String groupId = "YOU_GROUP_ID";
// DIS region
String region = "your region";
Properties props = new Properties();
props.setProperty(DISConfig.PROPERTY_AK, ak);
props.setProperty(DISConfig.PROPERTY_SK, sk);
props.setProperty(DISConfig.PROPERTY_PROJECT_ID, projectId);
props.setProperty(DISConfig.PROPERTY_REGION_ID, region);
props.setProperty(ProducerConfig.KEY_SERIALIZER_CLASS_CONFIG, StringSerializer.class.getName());
props.setProperty(ProducerConfig.VALUE_SERIALIZER_CLASS_CONFIG, StringSerializer.class.getName());
//By default, the domain name is automatically used for access instead of configuring an endpoint. If an endpoint is required, remove the following comments and set the endpoint:
// props.setProperty(DISConfig.PROPERTY_ENDPOINT, "https://dis-${region}.myhuaweicloud.com");
// Create dis producer
Producer<String, String> producer = new DISKafkaProducer<>(props);
//Send data synchronously.
synchronousSendDemo(producer, streamName);
//Send data asynchronously.
asynchronousSendDemo(producer, streamName);
// Disable the producer to prevent resource leakage.
producer.close();
}
public static void synchronousSendDemo(Producer<String, String> producer, String streamName)
{
LOGGER.info("===== synchronous send =====");
for (int i = 0; i < 5; i++)
{
//If the key is set to Random or Null, data is evenly distributed to all partitions.
String key = String.valueOf(ThreadLocalRandom.current().nextInt(1000000));
String value = "Hello world[sync]. " + i;
Future<RecordMetadata> future = producer.send(new ProducerRecord<>(streamName, key, value));
try
{
//Calling future.get will block waiting until sending is complete.
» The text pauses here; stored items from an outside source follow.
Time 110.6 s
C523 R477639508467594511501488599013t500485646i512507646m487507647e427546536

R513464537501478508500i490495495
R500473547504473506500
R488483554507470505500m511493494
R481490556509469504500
RecordMetadata recordMetadata = future.get();
//Data is successfully sent.
LOGGER.info("Success to send [{}], Partition [{}], Offset [{}].",
value, recordMetadata.partition(), recordMetadata.offset());
}
catch (Exception e)
{
//Data failed to be sent.
LOGGER.error("Failed to send [{}], Error [{}]", value, e.getMessage(), e);
}
}
}
public static void asynchronousSendDemo(Producer<String, String> producer, String streamName)
{
LOGGER.info("===== asynchronous send =====");
int totalSendCount = 5;
CountDownLatch countDownLatch = new CountDownLatch(totalSendCount);
for (int i = 0; i < totalSendCount; i++)
{
//If the key is set to Random or Null, data is evenly distributed to all partitions.
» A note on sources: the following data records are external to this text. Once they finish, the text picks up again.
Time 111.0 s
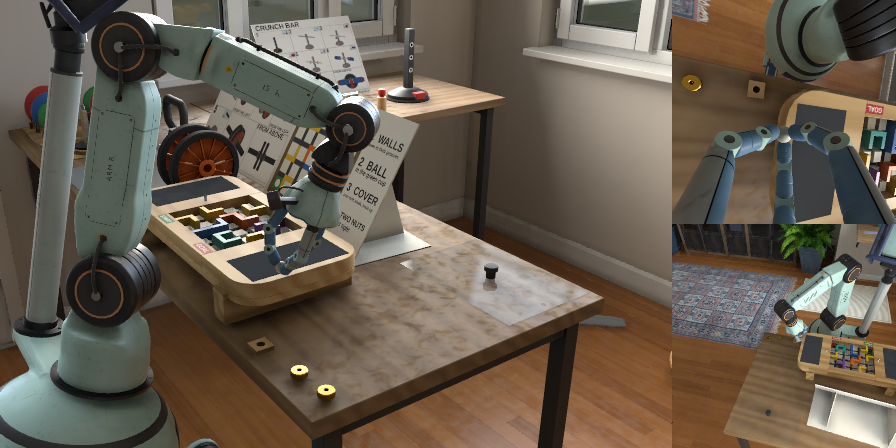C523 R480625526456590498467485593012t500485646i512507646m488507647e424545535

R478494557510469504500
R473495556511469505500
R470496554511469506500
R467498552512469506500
String key = String.valueOf(ThreadLocalRandom.current().nextInt(1000000));
String value = "Hello world[async]. " + i;
try
{
//Data is sent in callback mode and is not blocked.
producer.send(new ProducerRecord<>(streamName, key, value), new Callback()
{
@Override
public void onCompletion(RecordMetadata recordMetadata, Exception e)
{
countDownLatch.countDown();
if (e == null)
{
//Data is successfully sent.
LOGGER.info("Success to send [{}], Partition [{}], Offset [{}].",
value, recordMetadata.partition(), recordMetadata.offset());
}
else
{
//Data failed to be sent.
LOGGER.error("Failed to send [{}], Error [{}]", value, e.getMessage(), e);
}
}
});
}
catch (Exception e)
{
countDownLatch.countDown();
LOGGER.error(e.getMessage(), e);
}
}
try
{
// Wait until all data is sent.
countDownLatch.await();
}
catch (InterruptedException e)
{
LOGGER.error(e.getMessage(), e);
}
}
}
After running the preceding program, if the data is successfully sent, the following log is generated:
09:32:52.001 INFO c.h.d.d.a.DISKafkaProducerDemo - ===== synchronous send ===== 09:32:53.523 INFO c.h.d.d.a.DISKafkaProducerDemo - Success to send [Hello world[sync]. 0], Partition [0], Offset [114]. 09:32:53.706 INFO c.h.d.d.a.DISKafkaProducerDemo - Success to send [Hello world[sync]. 1], Partition [0], Offset [115]. 09:32:53.956 INFO c.h.d.d.a.DISKafkaProducerDemo - Success to send [Hello world[sync]. 2], Partition [0], Offset [116]. 09:32:54.160 INFO c.h.d.d.a.DISKafkaProducerDemo - Success to send [Hello world[sync]. 3], Partition [0], Offset [117]. 09:32:54.450 INFO c.h.d.d.a.DISKafkaProducerDemo - Success to send [Hello world[sync]. 4], Partition [0], Offset [118]. 09:32:54.450 INFO c.h.d.d.a.DISKafkaProducerDemo - ===== asynchronous send ===== 09:32:54.673 INFO c.h.d.d.a.DISKafkaProducerDemo - Success to send [Hello world[async]. 0], Partition [0], Offset [119]. 09:32:54.674 INFO c.h.d.d.a.DISKafkaProducerDemo - Success to send [Hello world[async]. 1], Partition [0], Offset [120]. 09:32:54.674 INFO c.h.d.d.a.DISKafkaProducerDemo - Success to send [Hello world[async]. 2], Partition [0], Offset [121]. 09:32:54.674 INFO c.h.d.d.a.DISKafkaProducerDemo - Success to send [Hello world[async]. 3], Partition [0], Offset [122]. 09:32:54.674 INFO c.h.d.d.a.DISKafkaProducerDemo - Success to send [Hello world[async]. 4], Partition [0], Offset [123].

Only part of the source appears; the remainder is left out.